Dans ce schéma, la critique de la Loi par Jésus ne viserait pas la dimension morale, mais les aspects rituels et identitaires qui servent à exclure. Les controverses sur la pureté et le sabbat illustreraient son refus de laisser ces prescriptions primer sur la compassion, l’aide au prochain et la justice. Le geste au Temple serait alors l’attaque symbolique par excellence contre une institution qui cristallise la « politique de la sainteté » en excluant les impurs et en centralisant l’accès au pardon. La vision du Royaume de Dieu de Jésus, caractérisée par des repas ouverts, la remise de dettes, l’égalité des derniers et des premiers, s’opposerait frontalement à cette politique.

Cette lecture a eu une grande influence, notamment dans les milieux ecclésiaux sensibles aux dimensions sociales et inclusives du message de Jésus. Elle a cependant été critiquée pour sa tendance à opposer de manière trop simple pureté et compassion, comme si la première était intrinsèquement contraire à la seconde. Des chercheurs comme Thiessen ont montré que, dans la Torah, les lois de pureté ne visent pas d’abord à exclure, mais à protéger le sanctuaire et à gérer la proximité de Dieu ; elles constituent une pédagogie de la sainteté qui ne confond pas automatiquement impureté et péché.[4][21][14] De plus, l’on trouve déjà dans la tradition prophétique et sapientielle juive un fort accent sur la miséricorde, la justice et le souci des pauvres, ce qui rend moins plausible de faire de Jésus un adversaire radical de la pureté juive.
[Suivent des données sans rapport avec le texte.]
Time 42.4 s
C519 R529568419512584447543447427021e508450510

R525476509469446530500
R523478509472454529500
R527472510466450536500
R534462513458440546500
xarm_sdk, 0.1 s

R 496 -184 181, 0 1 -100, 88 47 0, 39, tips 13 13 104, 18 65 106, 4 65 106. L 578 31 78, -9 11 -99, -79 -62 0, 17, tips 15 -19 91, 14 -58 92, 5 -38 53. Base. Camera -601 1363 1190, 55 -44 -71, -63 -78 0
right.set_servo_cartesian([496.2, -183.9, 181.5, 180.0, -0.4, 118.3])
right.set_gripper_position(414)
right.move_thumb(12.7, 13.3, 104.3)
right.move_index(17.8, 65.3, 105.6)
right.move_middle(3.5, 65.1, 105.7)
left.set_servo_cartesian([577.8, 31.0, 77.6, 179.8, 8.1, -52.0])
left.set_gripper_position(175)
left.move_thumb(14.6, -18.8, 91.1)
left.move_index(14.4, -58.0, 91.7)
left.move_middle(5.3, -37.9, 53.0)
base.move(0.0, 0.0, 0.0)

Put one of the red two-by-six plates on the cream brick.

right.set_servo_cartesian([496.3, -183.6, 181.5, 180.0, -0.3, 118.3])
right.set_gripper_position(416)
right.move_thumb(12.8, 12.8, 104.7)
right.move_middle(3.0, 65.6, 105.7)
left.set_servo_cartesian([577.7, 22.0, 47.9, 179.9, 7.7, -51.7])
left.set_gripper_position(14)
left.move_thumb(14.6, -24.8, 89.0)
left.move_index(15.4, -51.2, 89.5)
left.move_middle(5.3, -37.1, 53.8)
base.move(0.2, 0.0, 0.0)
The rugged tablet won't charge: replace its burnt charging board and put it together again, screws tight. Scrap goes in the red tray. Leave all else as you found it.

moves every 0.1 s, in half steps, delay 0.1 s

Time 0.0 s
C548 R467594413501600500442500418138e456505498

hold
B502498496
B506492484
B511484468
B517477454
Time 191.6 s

Il semble plus équilibré de dire que Jésus conteste certaines utilisations de la pureté comme instrument de pouvoir et d’exclusion, tout en assumant la valeur de la sainteté et en la redéfinissant à partir de la pureté du cœur et de l’amour. Sa « politique de la compassion » ne détruit pas la sainteté, elle en dévoile le centre : la miséricorde divine qui invite les pécheurs et guérit les impurs.

V.3. Jésus cynique, Jésus apocalyptique, ou synthèse ?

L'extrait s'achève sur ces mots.